Ce processus de révision a été entamé, rappelons-le, à l’époque de l’ancienne équipe Sajid. D’ailleurs, un audit est déjà opéré, dont les résultats serviront certainement de base au travail de la nouvelle équipe en place depuis la semaine dernière (cf. édition du 22 octobre 2015).
La gestion déléguée de la distribution de l’eau et de l’électricité n’a jamais été autant critiquée. Ce n’est pas pour rien qu’une commission du ministère de l’Intérieur a décidé de se pencher sur le cas Amendis, après les vives protestations des Tangérois qui ont failli tourner à la fronde (cf. édition du 20 octobre 2015).
A Casablanca, des réclamations des consommateurs refont de temps à autre surface, notamment à l’occasion d’augmentations tarifaires ou de factures jugées «exorbitantes». Sont notamment pointées du doigt les factures de plus en plus rapprochées, qui donnent même parfois l’impression de se chevaucher. «Il me semble que je règle mes consommations toutes les 3 semaines et non sur un mois», s’insurge une cliente casablancaise. De surcroît, les factures arrivent généralement en décalage avec la fin du mois (avant les virements de salaires). Et en cas de non-paiement, la «coupure d’électricité intervient dans des délais trop courts». Tarifs exorbitants, lecture non régulière des compteurs, recours aux  simulations… sont autant de griefs que les consommateurs relèvent régulièrement chez Lydec.
Les récentes augmentations et la réforme tarifaire des tranches appliquée depuis le mois de septembre 2014 n’ont pas arrangé les choses. «Ces factures, constamment en hausse, sont devenues hors de portée des habitants, surtout les plus démunis», renchérit un autre consommateur.
En effet, avec l’application du système à 6 tranches pour l’électricité et à 5 tranches pour l’eau, les compteurs communs ou multifoyers génèrent des factures «astronomiques» destinées aux populations les plus démunies (dont beaucoup louent des chambres).

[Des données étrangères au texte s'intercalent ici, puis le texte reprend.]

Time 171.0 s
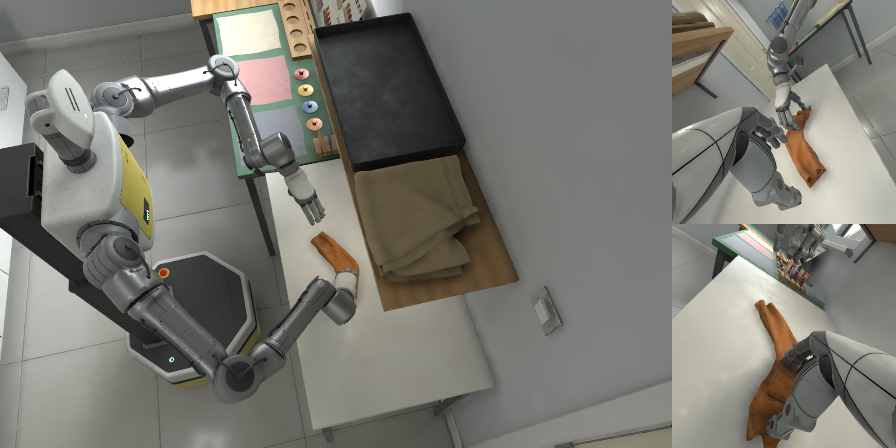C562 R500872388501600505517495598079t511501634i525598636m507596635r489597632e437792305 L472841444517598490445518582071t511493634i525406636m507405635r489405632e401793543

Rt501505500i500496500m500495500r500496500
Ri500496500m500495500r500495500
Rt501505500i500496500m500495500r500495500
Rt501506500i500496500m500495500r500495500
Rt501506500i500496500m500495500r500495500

Lydec avait promis de s’attaquer à ce problème épineux en raccordant individuellement le maximum de foyers ou, le cas échéant, en tenant compte du nombre de familles raccordées à chaque compteur pour établir la facture.
Outre les consommateurs, la Cour des comptes n’a pas non plus été tendre avec les délégataires de la distribution de l’eau, l’électricité et l’assainissement.
En témoigne le dernier rapport, datant de 2014, qui a fustigé le mode de gestion déléguée. Pour les magistrats de la Cour, les délégataires restent en deçà des objectifs fixés en matière d’investissement. «Des retards ont été enregistrés sur les projets structurants dans l’assainissement, tels les émissaires, les stations de prétraitement, les intercepteurs et les collecteurs», relève le rapport. De même, les délais de révision quinquennale ne sont jamais respectés.  A Casablanca, la mise en service en mai dernier du système anti-pollution du littoral Est (SAP Est) a certes permis la dépollution à 100% du littoral de la métropole (pour un investissement de 1,45 milliard de DH), mais beaucoup reste à faire, notamment en matière de raccordement des quartiers périphériques aux réseaux d’assainissement, de protection contre les eaux pluviales, éclairage public …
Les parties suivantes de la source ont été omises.